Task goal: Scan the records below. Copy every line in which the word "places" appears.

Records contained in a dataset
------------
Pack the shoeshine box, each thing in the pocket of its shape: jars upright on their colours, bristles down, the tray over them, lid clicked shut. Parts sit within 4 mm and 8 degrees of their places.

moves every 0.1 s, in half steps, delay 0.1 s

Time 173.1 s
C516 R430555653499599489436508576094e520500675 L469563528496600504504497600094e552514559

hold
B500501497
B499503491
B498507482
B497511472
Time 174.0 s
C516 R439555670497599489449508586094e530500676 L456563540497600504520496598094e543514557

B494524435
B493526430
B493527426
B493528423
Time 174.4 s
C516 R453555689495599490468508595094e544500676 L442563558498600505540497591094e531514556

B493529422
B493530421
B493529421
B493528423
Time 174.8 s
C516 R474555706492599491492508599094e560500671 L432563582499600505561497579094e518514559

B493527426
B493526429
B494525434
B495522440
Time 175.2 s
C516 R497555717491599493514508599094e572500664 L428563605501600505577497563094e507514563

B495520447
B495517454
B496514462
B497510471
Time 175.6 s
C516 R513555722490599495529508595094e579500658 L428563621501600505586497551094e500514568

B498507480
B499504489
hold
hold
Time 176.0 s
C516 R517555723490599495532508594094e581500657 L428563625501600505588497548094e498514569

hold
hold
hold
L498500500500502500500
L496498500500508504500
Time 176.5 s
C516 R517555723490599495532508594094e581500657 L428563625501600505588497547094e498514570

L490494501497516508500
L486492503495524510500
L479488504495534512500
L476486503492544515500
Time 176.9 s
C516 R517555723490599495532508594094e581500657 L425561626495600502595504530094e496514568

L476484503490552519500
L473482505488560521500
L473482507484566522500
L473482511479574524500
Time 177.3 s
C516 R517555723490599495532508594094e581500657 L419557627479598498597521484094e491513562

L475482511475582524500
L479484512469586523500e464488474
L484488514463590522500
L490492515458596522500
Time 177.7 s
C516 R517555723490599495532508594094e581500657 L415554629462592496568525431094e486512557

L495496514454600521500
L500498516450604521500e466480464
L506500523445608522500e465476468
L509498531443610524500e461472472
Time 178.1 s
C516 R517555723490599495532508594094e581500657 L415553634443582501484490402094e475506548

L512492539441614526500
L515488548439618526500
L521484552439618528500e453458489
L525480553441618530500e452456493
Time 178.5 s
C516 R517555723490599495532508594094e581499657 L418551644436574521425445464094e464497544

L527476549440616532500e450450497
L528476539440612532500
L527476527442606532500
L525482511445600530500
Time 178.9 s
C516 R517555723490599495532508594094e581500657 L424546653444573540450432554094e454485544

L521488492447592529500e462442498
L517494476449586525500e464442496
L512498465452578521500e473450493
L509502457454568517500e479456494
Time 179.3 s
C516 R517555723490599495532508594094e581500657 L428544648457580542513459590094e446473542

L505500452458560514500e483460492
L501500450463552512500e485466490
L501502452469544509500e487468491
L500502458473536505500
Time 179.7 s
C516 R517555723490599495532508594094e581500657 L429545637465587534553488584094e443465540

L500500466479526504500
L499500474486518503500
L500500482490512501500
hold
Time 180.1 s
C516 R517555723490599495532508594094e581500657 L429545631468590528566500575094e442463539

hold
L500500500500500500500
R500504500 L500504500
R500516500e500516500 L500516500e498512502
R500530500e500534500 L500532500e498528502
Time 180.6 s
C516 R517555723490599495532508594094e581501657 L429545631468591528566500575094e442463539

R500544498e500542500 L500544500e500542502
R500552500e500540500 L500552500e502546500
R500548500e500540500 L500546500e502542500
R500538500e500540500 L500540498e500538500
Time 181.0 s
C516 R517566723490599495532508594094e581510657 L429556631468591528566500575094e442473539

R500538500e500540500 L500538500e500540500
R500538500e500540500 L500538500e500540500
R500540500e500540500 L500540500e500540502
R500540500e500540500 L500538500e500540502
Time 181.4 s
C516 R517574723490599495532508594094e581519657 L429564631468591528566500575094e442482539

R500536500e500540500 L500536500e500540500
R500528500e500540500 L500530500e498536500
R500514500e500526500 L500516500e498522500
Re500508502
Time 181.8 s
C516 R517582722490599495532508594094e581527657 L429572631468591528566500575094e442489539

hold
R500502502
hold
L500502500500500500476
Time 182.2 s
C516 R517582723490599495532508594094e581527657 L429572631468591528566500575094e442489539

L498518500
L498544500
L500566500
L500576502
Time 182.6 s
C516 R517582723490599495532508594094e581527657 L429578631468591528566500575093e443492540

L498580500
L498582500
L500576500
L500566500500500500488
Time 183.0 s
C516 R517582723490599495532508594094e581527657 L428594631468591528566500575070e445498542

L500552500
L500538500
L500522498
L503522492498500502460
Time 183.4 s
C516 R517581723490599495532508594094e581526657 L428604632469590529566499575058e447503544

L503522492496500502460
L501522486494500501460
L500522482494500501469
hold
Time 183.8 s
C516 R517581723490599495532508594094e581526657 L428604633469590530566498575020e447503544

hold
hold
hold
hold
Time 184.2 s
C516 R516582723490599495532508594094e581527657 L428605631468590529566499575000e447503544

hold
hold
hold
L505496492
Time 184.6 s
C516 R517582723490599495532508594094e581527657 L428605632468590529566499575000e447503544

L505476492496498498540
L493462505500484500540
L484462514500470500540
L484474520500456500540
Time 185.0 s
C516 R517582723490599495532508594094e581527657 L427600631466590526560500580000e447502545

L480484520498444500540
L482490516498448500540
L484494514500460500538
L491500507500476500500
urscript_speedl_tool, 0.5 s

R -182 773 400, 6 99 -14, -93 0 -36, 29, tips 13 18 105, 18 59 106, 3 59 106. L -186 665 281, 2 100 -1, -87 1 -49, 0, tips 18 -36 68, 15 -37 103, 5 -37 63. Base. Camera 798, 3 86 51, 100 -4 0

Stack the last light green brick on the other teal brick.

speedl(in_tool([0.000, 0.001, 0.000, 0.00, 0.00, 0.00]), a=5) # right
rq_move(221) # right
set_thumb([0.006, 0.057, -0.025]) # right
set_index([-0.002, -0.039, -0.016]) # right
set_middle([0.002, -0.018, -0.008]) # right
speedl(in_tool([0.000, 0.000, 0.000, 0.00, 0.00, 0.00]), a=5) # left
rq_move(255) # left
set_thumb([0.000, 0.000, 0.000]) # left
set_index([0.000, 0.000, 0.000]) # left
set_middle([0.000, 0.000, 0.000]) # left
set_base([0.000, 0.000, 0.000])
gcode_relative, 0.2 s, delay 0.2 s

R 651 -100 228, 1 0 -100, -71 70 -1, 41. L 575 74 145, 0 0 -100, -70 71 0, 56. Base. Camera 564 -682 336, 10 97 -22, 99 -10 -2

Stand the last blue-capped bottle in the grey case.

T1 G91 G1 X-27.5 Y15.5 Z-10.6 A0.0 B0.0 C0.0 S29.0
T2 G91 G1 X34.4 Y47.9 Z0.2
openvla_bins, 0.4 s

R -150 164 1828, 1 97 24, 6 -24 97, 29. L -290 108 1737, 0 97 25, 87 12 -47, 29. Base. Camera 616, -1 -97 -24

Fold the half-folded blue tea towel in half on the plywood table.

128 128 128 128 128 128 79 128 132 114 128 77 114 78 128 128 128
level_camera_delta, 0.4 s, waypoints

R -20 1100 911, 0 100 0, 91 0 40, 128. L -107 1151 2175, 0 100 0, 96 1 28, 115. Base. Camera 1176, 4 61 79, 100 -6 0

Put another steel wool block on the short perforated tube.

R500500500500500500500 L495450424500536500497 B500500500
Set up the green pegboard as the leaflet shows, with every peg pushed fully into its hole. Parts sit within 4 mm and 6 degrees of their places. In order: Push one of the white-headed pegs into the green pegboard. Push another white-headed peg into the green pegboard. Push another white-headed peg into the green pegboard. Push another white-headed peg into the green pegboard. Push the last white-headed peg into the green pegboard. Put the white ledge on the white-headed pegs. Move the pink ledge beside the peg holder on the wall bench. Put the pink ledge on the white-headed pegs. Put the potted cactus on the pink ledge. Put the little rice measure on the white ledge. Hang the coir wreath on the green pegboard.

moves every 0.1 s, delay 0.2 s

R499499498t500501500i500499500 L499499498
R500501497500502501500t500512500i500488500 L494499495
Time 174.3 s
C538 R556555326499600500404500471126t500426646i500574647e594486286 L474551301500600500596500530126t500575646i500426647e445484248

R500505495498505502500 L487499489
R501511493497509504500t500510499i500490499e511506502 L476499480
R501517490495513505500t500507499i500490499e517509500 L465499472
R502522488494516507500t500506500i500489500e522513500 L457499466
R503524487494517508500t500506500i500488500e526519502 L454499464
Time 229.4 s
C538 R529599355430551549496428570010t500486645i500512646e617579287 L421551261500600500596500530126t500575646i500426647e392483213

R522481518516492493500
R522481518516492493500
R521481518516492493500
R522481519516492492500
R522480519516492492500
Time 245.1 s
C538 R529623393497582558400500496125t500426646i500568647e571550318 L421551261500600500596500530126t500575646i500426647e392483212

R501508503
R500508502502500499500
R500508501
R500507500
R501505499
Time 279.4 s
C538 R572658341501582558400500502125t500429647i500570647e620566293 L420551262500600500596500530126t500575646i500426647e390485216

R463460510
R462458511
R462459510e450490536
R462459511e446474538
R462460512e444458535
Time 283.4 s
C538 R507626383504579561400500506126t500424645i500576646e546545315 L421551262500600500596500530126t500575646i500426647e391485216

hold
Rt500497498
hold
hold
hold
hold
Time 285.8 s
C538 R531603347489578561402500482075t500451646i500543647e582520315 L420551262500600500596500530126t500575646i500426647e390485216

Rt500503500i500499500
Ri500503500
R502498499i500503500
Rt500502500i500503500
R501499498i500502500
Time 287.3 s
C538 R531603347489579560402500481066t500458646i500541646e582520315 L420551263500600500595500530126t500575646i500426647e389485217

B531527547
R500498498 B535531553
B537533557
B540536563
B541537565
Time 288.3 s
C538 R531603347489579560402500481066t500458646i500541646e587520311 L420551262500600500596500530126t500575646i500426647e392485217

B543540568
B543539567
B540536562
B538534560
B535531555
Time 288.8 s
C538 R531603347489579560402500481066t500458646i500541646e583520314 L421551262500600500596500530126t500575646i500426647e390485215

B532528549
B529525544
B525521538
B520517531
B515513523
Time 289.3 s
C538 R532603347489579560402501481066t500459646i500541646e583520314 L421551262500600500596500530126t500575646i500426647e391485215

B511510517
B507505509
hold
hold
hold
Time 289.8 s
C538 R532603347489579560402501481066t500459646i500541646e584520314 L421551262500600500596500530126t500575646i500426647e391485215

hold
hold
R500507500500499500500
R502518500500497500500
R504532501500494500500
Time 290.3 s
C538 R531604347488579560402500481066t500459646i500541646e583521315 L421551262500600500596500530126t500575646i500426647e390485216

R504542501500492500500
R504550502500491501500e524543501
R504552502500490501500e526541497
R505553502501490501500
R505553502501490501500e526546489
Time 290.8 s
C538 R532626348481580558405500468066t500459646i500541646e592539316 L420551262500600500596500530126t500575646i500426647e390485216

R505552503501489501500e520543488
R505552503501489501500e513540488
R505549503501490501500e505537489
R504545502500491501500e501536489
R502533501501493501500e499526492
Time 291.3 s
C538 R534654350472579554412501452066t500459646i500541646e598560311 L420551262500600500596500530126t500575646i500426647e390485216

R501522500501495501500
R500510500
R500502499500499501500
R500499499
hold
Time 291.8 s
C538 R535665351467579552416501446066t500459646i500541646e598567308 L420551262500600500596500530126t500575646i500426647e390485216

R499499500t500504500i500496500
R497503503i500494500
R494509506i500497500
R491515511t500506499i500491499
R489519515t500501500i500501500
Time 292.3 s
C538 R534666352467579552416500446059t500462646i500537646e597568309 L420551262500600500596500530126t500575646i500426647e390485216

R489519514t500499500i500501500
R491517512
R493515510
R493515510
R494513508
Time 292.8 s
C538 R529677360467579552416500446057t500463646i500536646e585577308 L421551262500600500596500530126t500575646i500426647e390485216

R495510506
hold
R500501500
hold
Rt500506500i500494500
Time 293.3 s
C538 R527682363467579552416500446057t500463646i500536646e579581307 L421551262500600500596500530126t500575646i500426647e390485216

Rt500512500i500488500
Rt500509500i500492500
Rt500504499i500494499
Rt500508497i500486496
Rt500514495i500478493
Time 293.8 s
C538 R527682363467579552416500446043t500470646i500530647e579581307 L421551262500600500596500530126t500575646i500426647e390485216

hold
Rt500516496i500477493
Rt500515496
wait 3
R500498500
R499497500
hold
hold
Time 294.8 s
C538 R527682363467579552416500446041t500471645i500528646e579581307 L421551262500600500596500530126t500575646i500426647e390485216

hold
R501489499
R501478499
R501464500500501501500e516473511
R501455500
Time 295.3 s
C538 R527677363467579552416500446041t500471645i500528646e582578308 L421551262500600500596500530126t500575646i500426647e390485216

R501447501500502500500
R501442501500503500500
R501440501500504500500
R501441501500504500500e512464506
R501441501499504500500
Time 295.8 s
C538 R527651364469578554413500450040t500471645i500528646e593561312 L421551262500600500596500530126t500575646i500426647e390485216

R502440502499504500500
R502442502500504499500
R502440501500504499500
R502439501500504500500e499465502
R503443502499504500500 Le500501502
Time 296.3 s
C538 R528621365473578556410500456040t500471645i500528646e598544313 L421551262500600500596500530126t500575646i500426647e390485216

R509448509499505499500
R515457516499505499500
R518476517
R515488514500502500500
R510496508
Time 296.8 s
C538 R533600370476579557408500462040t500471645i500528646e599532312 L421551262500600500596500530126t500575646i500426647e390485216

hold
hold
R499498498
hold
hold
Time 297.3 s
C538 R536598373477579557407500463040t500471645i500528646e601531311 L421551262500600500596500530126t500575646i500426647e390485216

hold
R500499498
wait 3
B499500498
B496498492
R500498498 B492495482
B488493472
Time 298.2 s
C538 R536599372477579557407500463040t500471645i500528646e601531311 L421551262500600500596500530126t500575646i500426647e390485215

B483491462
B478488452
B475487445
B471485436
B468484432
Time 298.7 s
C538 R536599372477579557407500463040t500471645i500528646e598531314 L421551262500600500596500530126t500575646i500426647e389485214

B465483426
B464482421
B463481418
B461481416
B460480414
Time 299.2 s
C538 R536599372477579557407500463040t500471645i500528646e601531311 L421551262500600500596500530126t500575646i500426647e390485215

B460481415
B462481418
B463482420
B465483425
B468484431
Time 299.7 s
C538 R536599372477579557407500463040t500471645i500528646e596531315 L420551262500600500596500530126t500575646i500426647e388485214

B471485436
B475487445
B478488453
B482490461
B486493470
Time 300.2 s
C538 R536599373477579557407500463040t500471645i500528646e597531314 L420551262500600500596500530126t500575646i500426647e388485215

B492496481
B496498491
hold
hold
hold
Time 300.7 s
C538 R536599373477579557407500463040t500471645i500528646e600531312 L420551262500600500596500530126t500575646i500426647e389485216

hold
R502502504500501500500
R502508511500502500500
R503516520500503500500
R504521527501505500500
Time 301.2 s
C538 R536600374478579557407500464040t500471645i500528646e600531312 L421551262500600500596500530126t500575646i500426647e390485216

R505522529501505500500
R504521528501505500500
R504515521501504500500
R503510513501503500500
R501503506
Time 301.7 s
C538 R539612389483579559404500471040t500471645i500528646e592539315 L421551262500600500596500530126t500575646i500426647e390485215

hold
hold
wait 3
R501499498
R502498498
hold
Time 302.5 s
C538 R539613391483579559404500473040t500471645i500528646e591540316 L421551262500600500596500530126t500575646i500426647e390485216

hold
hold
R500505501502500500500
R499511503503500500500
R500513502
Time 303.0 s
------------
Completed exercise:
Pack the shoeshine box, each thing in the pocket of its shape: jars upright on their colours, bristles down, the tray over them, lid clicked shut. Parts sit within 4 mm and 8 degrees of their places.
Set up the green pegboard as the leaflet shows, with every peg pushed fully into its hole. Parts sit within 4 mm and 6 degrees of their places. In order: Push one of the white-headed pegs into the green pegboard. Push another white-headed peg into the green pegboard. Push another white-headed peg into the green pegboard. Push another white-headed peg into the green pegboard. Push the last white-headed peg into the green pegboard. Put the white ledge on the white-headed pegs. Move the pink ledge beside the peg holder on the wall bench. Put the pink ledge on the white-headed pegs. Put the potted cactus on the pink ledge. Put the little rice measure on the white ledge. Hang the coir wreath on the green pegboard.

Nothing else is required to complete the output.